Separatist violence has been part of daily life in Manipur for decades, as it has been in most of the northeastern states that have spawned more than 100 militant groups whose demands range from autonomy to secession.

Manipur was incorporated into the Indian Union on October 15, 1949, two years after the country won independence from British rule.

According to political analyst Sharat Chandra, the enormous problems India faced after partition meant its leaders neglected remote states like Manipur which were never properly integrated into the socio-political mainstream.

The central government’s “step-motherly treatment” fuelled separatist sentiment from the outset and rebel outfits sprang up “each vying for political supremacy and promising secession from India to its people,” Chandra said.

The perception of New Delhi as a quasi-colonial power was reinforced by the huge deployment of security forces armed with sweeping anti-insurgency powers to counter the separatist violence that peaked in the 1980s and 1990s.

“The government exists only in name here,” said Inder Laishram, who runs a  shop in Imphal’s main Burma Bazaar, where heavily armed commandos are a constant presence.

“The real power is in the hands of the army and the underground outfits. Both run the show with the power of the gun. We have nowhere to turn to,” the 35-year-old said.

The situation is further complicated by the fact that the myriad rebel groups are largely formed on tribal or ethnic lines with rival agendas that regularly erupt into bloody internecine disputes.

Manipur has a strong ethnic mix, and the state’s Meitei, Naga, Kuki and Pangal communities are all deeply committed to preserving their own cultural autonomy.

Laishram belongs to the Hindu Meiteis who dominate the Manipuri plains, and it is that community which provides his primary identity, as he makes clear when asked whether he voted in recent elections.

“Why should I? We are Meiteis. We are not Indians,” he said.

The disconnect with the rest of the country extends to sport. In the streets of the bazaar, young boys play a game of sepak takraw, or kick volleyball, a sport native to the Malay-Thai Peninsula, as opposed to cricket.

Many goods come through the border town of Moreh from China, Thailand and Myanmar.

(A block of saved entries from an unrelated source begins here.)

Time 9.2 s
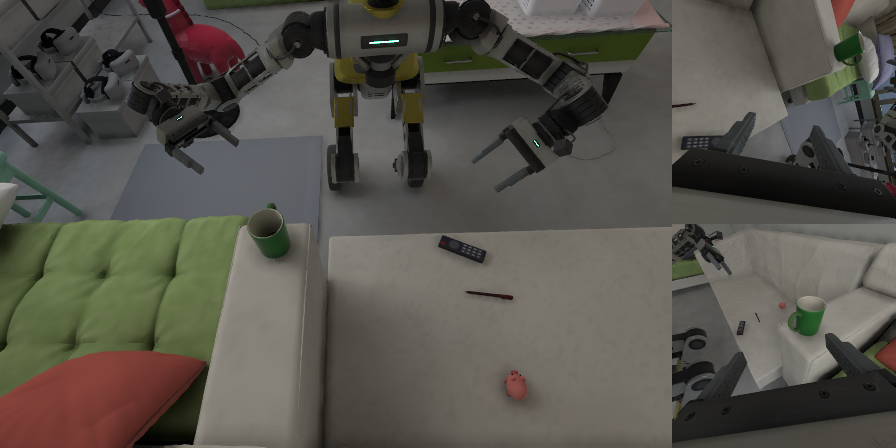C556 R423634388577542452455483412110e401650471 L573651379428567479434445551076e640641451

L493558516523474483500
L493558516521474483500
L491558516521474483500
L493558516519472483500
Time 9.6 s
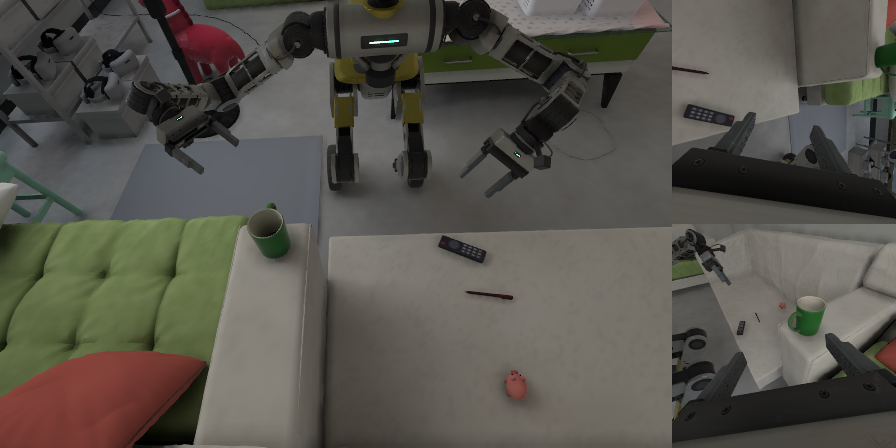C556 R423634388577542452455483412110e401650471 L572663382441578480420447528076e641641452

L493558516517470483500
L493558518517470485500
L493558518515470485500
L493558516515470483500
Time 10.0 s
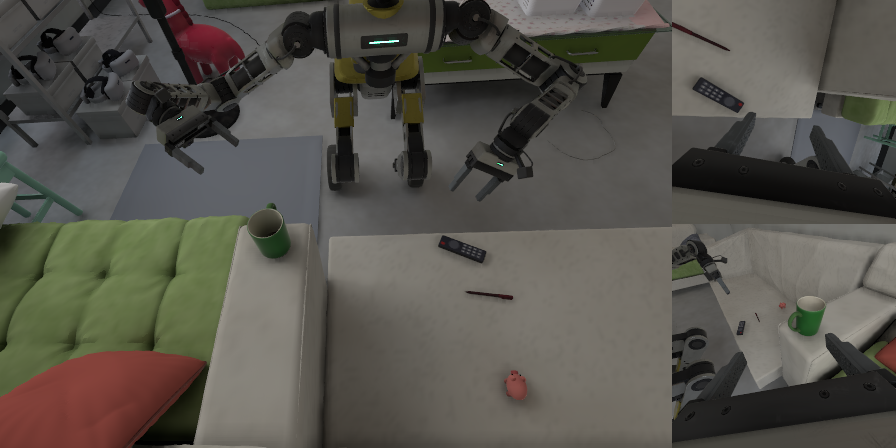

Moreh boomed after it was declared a Free Trade Zone by the Indian government in 1995, but plans for it to become a key transit point on the future Trans-Asia Railway have been stymied by the threat from rebels.

Manipur has a primarily agrarian economy and is one of the least developed states in India — one of only five with a per capita income of less than 30,000 rupees ($600).

Recent figures released by the federal planning commission showed that while poverty levels have fallen substantially in India as a whole, they have actually increased in five northeastern states, including Manipur.

The charge that Manipur has been neglected and marginalised by the Indian government has found a powerful symbol in the person of Irom Sharmila — a 40-year-old activist who has been labelled “the world’s longest hunger striker”.

For more than 11 years, Sharmila has refused food and water to back her demand for the withdrawal of the special powers wielded by — and according to critics widely abused by — the security forces.

“I have no other option but to continue my protest as long as rights of innocent people continue to be violated,” said Sharmila who began her fast in  2000 after the killing of 10 people by the army at a bus stop near her home.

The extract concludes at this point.